Нам снова трудно прийти к общему выводу. БЕО – Боевая еврейская организация. Была ли БЕО участницей сопротивления в том смысле, как он это себе представляет? Можно ли назвать активным участием в сопротивлении то, что связные БЕО ночевали у нас и многие из них были моими школьными товарищами?
Новый вопрос – была ли БЕО связана с коммунистическим подпольем? Я вновь и вновь рассказываю об одном из подразделений Гвардии Людовой, к которому присоединились в лесах под Конисполем те немногие члены БЕО, кому удалось бежать из Малого гетто. Пусть он сам определяет, была или нет БЕО связана с коммунистами.
Самое тревожное – я так и не знаю, как выглядят мои ответы, когда он отщелкивает их на большой черной пишущей машинке.
Чиновник иммиграционной службы исписал уже четыре листа и, сложив их на столе текстом книзу, закладывает пятый.

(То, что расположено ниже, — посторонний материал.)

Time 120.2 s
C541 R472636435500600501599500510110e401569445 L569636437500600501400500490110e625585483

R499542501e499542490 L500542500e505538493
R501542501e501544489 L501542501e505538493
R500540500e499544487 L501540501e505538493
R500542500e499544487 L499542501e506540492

Почему я уехал из Польши? Потому что в Польше преследуют евреев, потому что был кровавый погром в Кельце, потому что еврейских студентов в университетах жестоко избивают. В Лодзи, где я учусь, одного еврейского студента убили и угрожают тем же остальным.
Он говорит что-то невразумительное, как мне кажется, дает понять, что все это не может считаться уважительной причиной, чтобы остаться в Швеции. Я снова возражаю – если тебя угрожают убить, это более чем достаточная причина для эмиграции.

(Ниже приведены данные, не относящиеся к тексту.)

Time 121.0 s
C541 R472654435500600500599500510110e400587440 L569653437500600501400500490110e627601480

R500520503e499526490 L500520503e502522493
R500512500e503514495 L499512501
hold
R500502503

К концу долгого допроса он просит меня еще раз подумать, нет ли еще какой-нибудь причины. Нет, только антисемитизм, они же угрожают убить нас, продолжаю настаивать я. Он все же пытается мне помочь – может быть, я ощущал на себе преследования коммунистического режима.
И тут я забиваю последний гвоздь в свой собственный гроб: гордо заявляю, что в Польше сейчас у власти признанное международным сообществом коалиционное правительство, а никакой не коммунистический режим, к тому же я совершенно не интересуюсь политикой. Эту мою тираду он не записывает.
Чиновник долго просматривает свои бумаги – у него больше вопросов нет. Вдруг в его голосе появляются человеческие нотки – он просит меня подумать, не хочу ли я чего-либо добавить к протоколу. Но я, во-первых, понятия не имею, что он там написал, а во-вторых, совершенно измотан долгим допросом. Мне нечего добавить, говорю я. Он еще раз заглядывает в протокол, на секунду задумывается, протягивает мне руку и желает успеха.
Наконец я могу с большим опозданием пообедать.
Я чувствую себя совершенно несчастным и недовольным самим собой. Умом я понимаю: не было никаких причин злиться на этого чиновника. Никто не хотел причинить мне ничего плохого, но я вновь ощущаю, что совершенно бесправен. Как и в гетто, как и в лагере – но на этот раз не среди большого коллектива товарищей по несчастью, а как отдельно взятая личность. И это, оказывается, гораздо хуже… Полицейский был безупречно корректен. Не особенно приветлив, но и не враждебен, к тому же у него есть право задавать мне личные вопросы и требовать на них ответа, чтобы потом определить, как истолковать мои слова. Я все это понимаю, но чувствую себя одиноким и покинутым.